What a time for a cigarette, I think, but then the reason for his visit to the second floor hits me.
“Please, don’t burn her. Jesus, fuck, don’t burn her!”
“Shut your filthy mouth.”
I scream and sob, but have no strength to fight him. He drags me to the first floor, then down the long, empty corridor. The bare bulb over the stairway door swings and spins. “You can’t, you can’t—”
I’ll die in cold water, she’ll die in flames. All tied off, evidence gone, the witnesses silenced. Barb and Elodie may speak for me, but the dash cam will overrule them. In the end, Duniway will blame it all on me. The bodies in the retort, the abandoned asylum destroyed by fire. If they even find Shelby’s body in the rubble, he’ll write it off as a kid caught where she shouldn’t have gone.
The foyer is still dark and quiet. The fire will climb faster than it will descend. He kicks open the door and pulls me down the steps into the courtyard. Above me, flames flicker at the edges of the plywood covering the second-floor windows.
“Don’t, please.” My voice is a bare hiss. Useless. Gravel and thorns rake my back. My thrashing arms and legs do nothing to slow him down. One of the sheets of plywood splits and smoke pours out. I can hear the flames now, the roaring cry of burning wood.

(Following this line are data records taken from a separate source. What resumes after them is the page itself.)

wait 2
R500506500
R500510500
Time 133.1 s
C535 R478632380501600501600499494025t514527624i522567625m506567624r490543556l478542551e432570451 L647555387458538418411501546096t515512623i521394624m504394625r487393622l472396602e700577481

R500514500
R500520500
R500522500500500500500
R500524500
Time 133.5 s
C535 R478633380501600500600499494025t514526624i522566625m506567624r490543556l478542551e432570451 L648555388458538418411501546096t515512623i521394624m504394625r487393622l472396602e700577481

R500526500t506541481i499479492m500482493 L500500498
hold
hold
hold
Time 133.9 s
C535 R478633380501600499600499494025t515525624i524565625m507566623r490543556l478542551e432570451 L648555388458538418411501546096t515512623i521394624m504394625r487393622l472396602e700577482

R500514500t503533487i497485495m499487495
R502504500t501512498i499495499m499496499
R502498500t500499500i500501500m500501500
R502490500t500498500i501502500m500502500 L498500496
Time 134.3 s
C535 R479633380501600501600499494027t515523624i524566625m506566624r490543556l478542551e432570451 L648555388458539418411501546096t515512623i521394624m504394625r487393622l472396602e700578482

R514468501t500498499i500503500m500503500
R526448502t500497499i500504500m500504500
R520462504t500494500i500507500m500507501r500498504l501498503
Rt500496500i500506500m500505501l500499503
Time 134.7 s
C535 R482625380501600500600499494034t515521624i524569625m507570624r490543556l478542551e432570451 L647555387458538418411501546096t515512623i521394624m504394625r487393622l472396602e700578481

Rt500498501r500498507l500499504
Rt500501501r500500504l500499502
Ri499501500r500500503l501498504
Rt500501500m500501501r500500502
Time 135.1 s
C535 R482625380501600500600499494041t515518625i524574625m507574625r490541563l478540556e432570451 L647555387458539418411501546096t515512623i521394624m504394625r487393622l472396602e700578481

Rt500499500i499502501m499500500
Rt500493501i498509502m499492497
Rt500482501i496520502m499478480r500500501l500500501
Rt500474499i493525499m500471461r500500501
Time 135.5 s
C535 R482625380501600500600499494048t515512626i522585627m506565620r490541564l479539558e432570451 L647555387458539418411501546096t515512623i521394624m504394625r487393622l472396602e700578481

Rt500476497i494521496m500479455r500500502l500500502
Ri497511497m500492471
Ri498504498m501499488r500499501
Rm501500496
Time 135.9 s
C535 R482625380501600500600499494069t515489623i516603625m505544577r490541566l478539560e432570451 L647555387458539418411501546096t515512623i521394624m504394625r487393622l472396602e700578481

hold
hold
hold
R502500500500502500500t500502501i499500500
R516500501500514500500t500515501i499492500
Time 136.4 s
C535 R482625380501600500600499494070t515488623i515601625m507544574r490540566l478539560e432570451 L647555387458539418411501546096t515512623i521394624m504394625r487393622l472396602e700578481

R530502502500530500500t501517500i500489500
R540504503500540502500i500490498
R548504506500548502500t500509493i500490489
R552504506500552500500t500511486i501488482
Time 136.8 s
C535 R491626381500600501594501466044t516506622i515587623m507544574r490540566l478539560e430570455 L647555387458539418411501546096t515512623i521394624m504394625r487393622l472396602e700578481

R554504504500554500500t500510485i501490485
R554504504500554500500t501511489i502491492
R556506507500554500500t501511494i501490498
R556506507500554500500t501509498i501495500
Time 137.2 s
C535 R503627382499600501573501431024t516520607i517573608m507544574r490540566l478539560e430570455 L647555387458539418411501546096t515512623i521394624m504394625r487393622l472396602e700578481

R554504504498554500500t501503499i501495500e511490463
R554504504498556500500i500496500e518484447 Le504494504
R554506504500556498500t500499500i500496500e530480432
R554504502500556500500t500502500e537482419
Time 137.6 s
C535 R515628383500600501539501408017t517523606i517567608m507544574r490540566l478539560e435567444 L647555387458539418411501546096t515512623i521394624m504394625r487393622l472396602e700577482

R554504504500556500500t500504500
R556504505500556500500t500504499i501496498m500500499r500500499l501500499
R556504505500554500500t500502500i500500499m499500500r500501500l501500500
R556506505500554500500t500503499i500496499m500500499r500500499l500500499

Duniway grunts and drops me.
“Damn it.”
I twist my head. The glare of headlights floods through
the gate. Truck lights. “What did I tell you, Lydia? Get out of here!” he mutters, throwing his arm up and waving like he’s shooing kids off his lawn. The lights don’t move. His hand drops, shading his eyes as the door of the vehicle opens and a large figure ambles into the glare. I try to scream but can only squeak.
Duniway adapts quickly. “Thank goodness, Hayward. Look what I found. I got her.”
The sheriff looks from me to Duniway, then up at the building. Firelight dancing in his eyes. I can’t tell what he’s thinking. I fear I’ve misjudged him, but then he holds up a cell phone in his left hand.
“Omar, what did you mean by ‘She’s going back in the river’?”
Duniway’s face contorts as his eyes bounce from me to the sheriff. “I was off my head, Hay. She shot that poor boy.”
“He wasn’t a boy.” The sheriff’s face is grim. “He was my deputy.”
“Of course, I just mean—”
“Did you kill him?”
Duniway’s body goes very still. “Hay, don’t be ridiculous.”
“Omar, you dumb bitch,” I mumble through blood and spit. “You’re caught.”
Car doors slam, people shout, feet pound the dry ground. Figures rush through the gate and past the sheriff. Fire and Rescue. Only two paid staff in Barlow County, maybe fifteen volunteers. Looks like the sheriff brought them all.
Sound and heat seem to boil around me. I slump onto my back. The gravel can cut through my spine for all I care. Deputy Ariana Roldán appears, takes Duniway by the arm. He’s still arguing as she leads him away.
“We got her. We got her!” People are coming out of the building. Shelby looks my way, and our eyes meet before she’s drawn away to safety. With that, the pain seems to drain out of me, displaced by a peaceful lassitude as the asylum burns.
Someone kneels beside me. A young woman lifts my head and slides something soft under my neck. Gentle fingers stroke my forehead. “Miss Dulac? They’re bringing a stretcher. They had to check the building first, but they’re coming back for you.” Paulette Soucie.